Thailand stated on Friday that it will cease its highly ridiculed pre-registration process for foreign tourists, and that face masks will no longer be required to be worn in public, in reaction to a slower COVID-19 spread.

Tourism Minister Pipat Ratchakitprakan said that the “Thailand Pass” system, which requires international tourists to obtain consent from Thai officers ahead of time, shall be phased down beginning July 1, removing one of the nation’s last remaining travel limitations.

Thailand is one of the world’s most popular tourist destinations, but the country’s requirement that international tourists submit of documentation, ranging from vaccination and swab test certifications to medical insurance and hotel reservations, has hampered the sector’s recovery.
Despite relaxed quarantine laws, Thailand received over 40 million visitors in 2019, down from less than 1% the year before.

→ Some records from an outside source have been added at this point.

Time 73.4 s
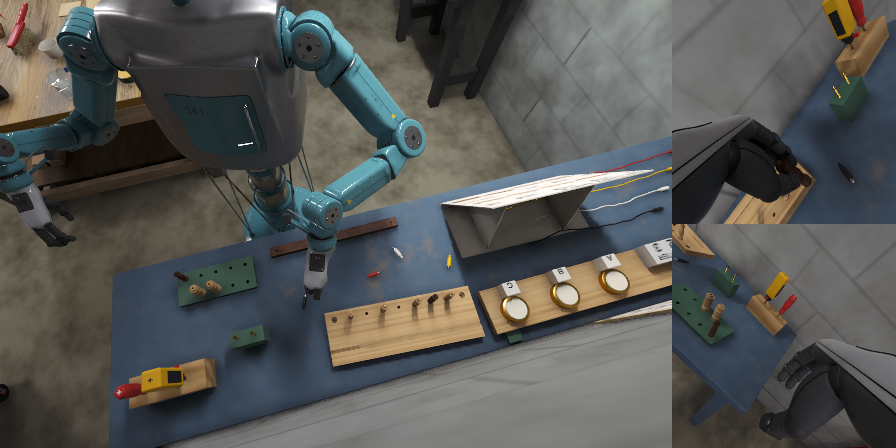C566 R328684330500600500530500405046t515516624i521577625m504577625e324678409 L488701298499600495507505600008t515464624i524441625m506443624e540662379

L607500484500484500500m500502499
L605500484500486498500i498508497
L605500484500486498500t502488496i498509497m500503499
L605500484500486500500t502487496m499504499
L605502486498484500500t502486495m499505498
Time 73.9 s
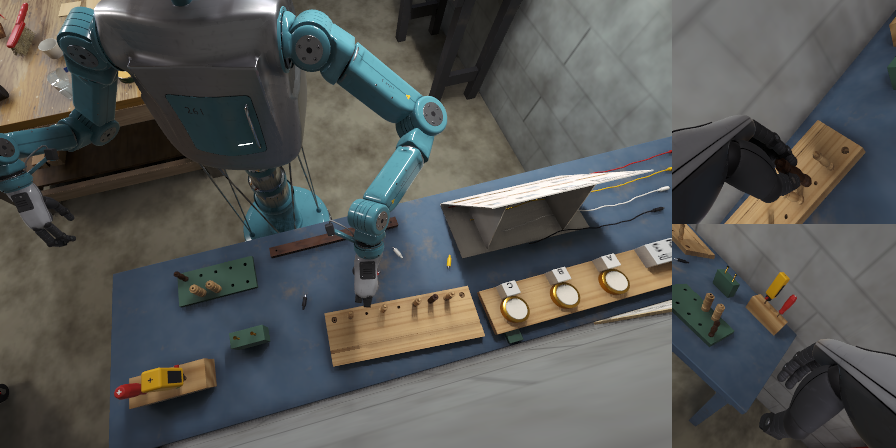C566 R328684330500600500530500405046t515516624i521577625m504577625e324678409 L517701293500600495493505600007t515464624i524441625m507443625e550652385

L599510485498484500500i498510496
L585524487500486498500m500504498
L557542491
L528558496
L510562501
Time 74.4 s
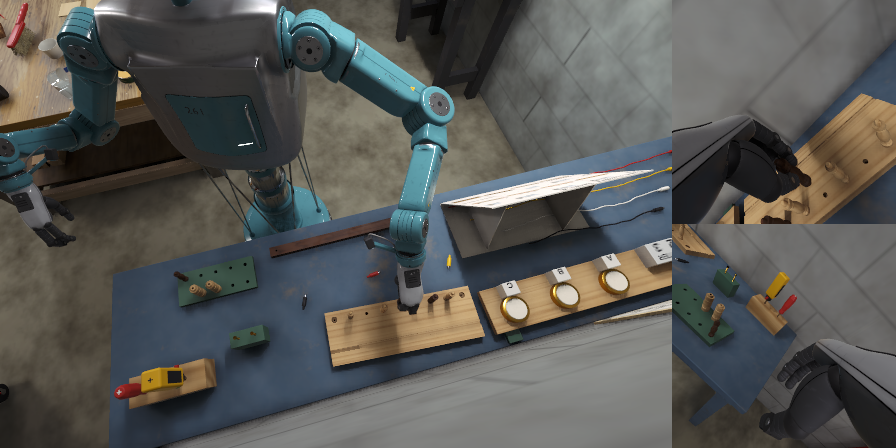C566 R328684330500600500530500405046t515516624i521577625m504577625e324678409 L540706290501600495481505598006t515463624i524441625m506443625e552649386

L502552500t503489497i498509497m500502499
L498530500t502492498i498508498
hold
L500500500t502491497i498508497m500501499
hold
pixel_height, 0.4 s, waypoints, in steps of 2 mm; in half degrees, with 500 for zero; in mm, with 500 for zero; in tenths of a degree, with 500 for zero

Though tourism has rebounded in recent months, the industry continues to experience enormous job and business losses in a sector that accounts for roughly 12% of Thailand’s GDP.
Face masks will be optional starting next month, according to the coronavirus task group, but they should be worn in crowded settings or if you have a medical concern.

COVID-19 has claimed the lives of approximately 30,000 Thais, although the disease has been well-managed thanks to a vaccination rate of 80%.